成年後見人の職務が終了するとき

弊所は、家庭裁判所への成年後見開始申立や、後見人などへの就任を通じて、ご高齢者や知的・精神障がい者の方々の生活と権利をお守り出来るよう日々尽力させていただいております。

成年後見人は、判断能力が不十分な人を法的に保護するための成年後見制度において重要な役割を果たしますが、成年後見人が終了するときにはどのような条件が必要なのでしょうか。

 

成年後見制度の終了原因として、大きく分けると、「ご本人が後見を必要としない状態になる場合(絶対的終了原因)」と、「後見そのものは終了せず、後見人の交替が生じる場合(相対的終了原因)」の二つがあります。
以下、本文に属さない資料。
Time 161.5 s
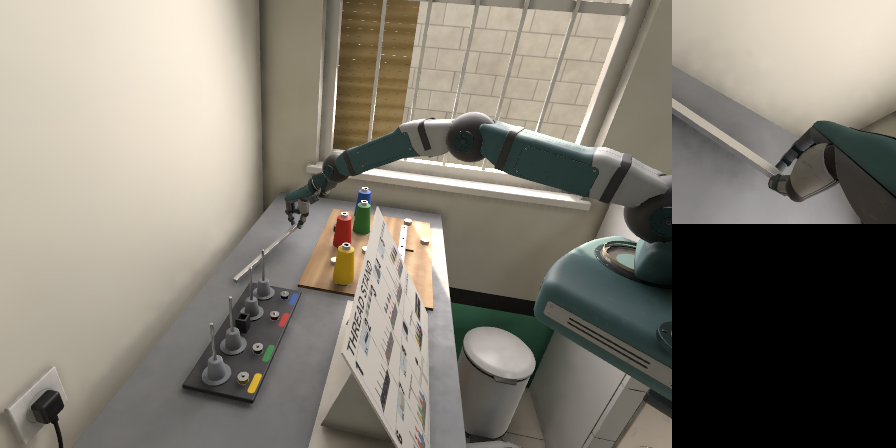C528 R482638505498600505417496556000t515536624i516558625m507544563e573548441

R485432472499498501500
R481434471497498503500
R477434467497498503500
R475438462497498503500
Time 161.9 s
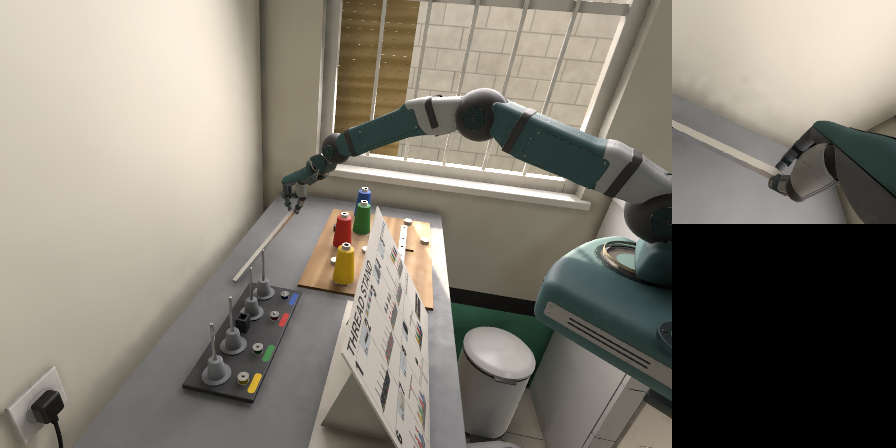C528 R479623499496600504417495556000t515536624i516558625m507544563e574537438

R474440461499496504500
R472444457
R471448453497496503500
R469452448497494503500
今回の記事では、成年後見人の終了事由について解説します。

 

(1) 成年後見人そのものが終了する場合(絶対的終了原因)

【後見開始の審判の取消し】

被後見人の判断能力が回復し、成年後見人からの保護を必要としない状態になった場合は、成年後見そのものが不要となります。ご本人の症状が軽くなり保佐や補助が適当となれば、保佐や補助に変更することもあります。

 

後見等開始の原因が消滅したとき(本人の判断能力が回復したとき)、家庭裁判所は、ご本人や成年後見人、被後見人の配偶者、親族、検察官などの請求で後見開始の審判を取消さなければならず(民法第10条)、成年後見そのものが終了します。

 

【成年被後見人の死亡】

成年被後見人の死亡によっても、当然に、成年後見そのものが終了します。本人の死亡により後見が終了した際は、その旨を家庭裁判所へ連絡し、家庭裁判所の指示に従って書類を提出することになります。

 

(2) 成年後見自体は終了しないが当該成年後見人が辞任する場合(相対的終了原因)

【成年後見人の死亡】

成年後見人の死亡によっても、当該成年後見人による後見が終了します。

本人の判断能力が不十分である限り、一度成年後見人が選任されると、本人がご存命の間の後見制度はずっと続きます。成年後見人が死亡した場合は、後見人の相続人が終了後の事務処理を行い(民法645条、同874条)、また、相続人など利害関係人等の請求により、家庭裁判所が後任の後見人を選任することになります。

 

【後見人の解任】

成年後見人に不正な行為や成年後見の任務を行うことに適さない事由が生じた場合は、成年後見人の解任が可能です(同法第846条)。

 

解任にあたって、関係者(本人・その他親族等)から家庭裁判所へ請求することにより解任することができ、また、家庭裁判所の職権によっても解任することもできます。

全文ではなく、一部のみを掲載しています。